The administrations of George W. Bush and Barack Obama stayed away from rhetoric that traced the ideological roots of terrorism to Islam and a political-religious movement within the faith that endangers Western civilization, The Atlantic’s Uri Friedman writes, in part because of their assessments of the jihadist threat.
“But they also did so because they worried that bolstering the clash-of-civilizations narrative would undermine their efforts to eliminate that threat,” he adds. “Treating radical Islam as a monolithic ideology tends to swell the ranks of enemy fighters.”
Hussain Haqqani, a former Pakistani ambassador to the U.S. and author of numerous books and articles critical of political Islam, compared the current campaign against stealth Islamists [allegedly linked to the Muslim Brotherhood] to the McCarthy-era purge of academic Marxists, notes Bloomberg’s Eli Lake.
“These people are spreading ideas we don’t necessarily like,” he said. “But the way to counter them is to promote our own ideas.”
Indeed, religious commitment is not a primary factor in the motivation and recruitment of jihadist fighters, says the Final Report of the Atlantic Council’s Middle East Strategy Task Force.
In 2010, the United States Institute of Peace (USIP) released a study investigating why people leave their homes to join Islamic terrorist groups abroad. Based on interviews with more than two thousand jihadists, the evidence showed that religion was not the primary motivator of the foreign fighters. Instead, groups such as al-Qaeda filled a deep-seated need for purpose and belonging on the part of the recruits. The most popular explanations the fighters gave to justify their choices fell into four categories:
• Revenge-Seeking: Looking for an outlet for frustration at perceived personal slights or social victimhood
• Status-Seeking: Looking for recognition and respect
• Identity-Seeking: Looking for a group to belong to, sometimes to replace ruptured family ties or as a result of exclusion from more positive social spaces
• Thrill-Seeking: Looking for excitement and adventure
Since Daesh has come on the scene, researchers using the same methodology have broadly confirmed the results of the USIP study, the report adds:
In March of 2015, Lebanon-based Quantum Communications released a report based on interviews with extremist fighters in Syria and Iraq. As with the USIP study, Quantum found that “a majority of fighters were identified as ‘status’ and ‘identity’ seekers,” demonstrating consistency between the motivations of current Daesh fighters and their forebears.

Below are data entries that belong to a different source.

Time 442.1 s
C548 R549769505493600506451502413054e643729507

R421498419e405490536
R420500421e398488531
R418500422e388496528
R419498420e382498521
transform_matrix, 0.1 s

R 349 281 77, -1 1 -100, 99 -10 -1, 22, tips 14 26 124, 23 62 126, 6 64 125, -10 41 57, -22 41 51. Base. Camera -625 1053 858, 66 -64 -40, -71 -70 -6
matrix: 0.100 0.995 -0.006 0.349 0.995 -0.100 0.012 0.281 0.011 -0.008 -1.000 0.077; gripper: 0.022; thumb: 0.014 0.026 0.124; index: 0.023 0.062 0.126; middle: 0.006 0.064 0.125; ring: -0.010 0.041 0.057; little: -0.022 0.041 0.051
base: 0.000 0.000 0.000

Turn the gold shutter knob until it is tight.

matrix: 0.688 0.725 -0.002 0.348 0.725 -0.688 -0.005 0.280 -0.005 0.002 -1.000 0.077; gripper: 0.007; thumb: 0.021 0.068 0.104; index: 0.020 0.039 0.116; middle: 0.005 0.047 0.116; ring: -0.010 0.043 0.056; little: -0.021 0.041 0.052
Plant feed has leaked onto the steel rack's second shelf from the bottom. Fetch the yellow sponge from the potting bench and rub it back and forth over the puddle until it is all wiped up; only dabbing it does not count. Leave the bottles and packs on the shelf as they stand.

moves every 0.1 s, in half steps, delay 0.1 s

Notably absent from this list of terrorist motives are two of the biggest reasons people in the West think people join violent Islamist groups: religious conviction and poverty. Religious radicalism is cultivated after recruiting through an elaborate and documented process of brainwashing. Furthermore, statistics show that many terrorists come not from poverty but from middle-class backgrounds and are often well educated. In Palestine, for example, suicide bombers are four times more likely to have completed high school than the general population, and half as likely to come from impoverished families.
In the Middle East, “weak governments and societies have made differences in identity more salient and toxic,” the report adds:
Unlike conflicts rooted in politics, which can be solved through negotiation, identity-based conflicts are zero-sum by nature. Generally, they can only be managed, not resolved. Likewise, they exacerbate violence by creating group grievances, which draw in broader populations and interests, and often provoke external intervention. This has especially been the case in Syria and Iraq, where identity politics have fueled sectarian proxy wars between Iran and the Sunni Arab states, with Saudi Arabia at the forefront.
“While religious justifications are strong motivators for those in leadership positions in groups like Daesh, they are less important to the rank-and-file members whose participation turns the cause into a Movement,” the report notes. “Thus, once ordinary people living amidst these conflicts can regain some sense of immediate security and a stake in their country’s governance they can be steered away from non-negotiable questions of identity and back toward questions of politics, where deal making and compromise are possible.”
The report’s working group members included Laith Kubba – Senior Director for Middle East and North Africa, National Endowment for Democracy; Leslie Campbell – Senior Associate; Regional Director for Middle East and North Africa, National Democratic Institute; Larry Diamond – Senior Fellow, Hoover Institution, Stanford University; and Amy Hawthorne – Deputy Director for Research, Project on Middle East Democracy.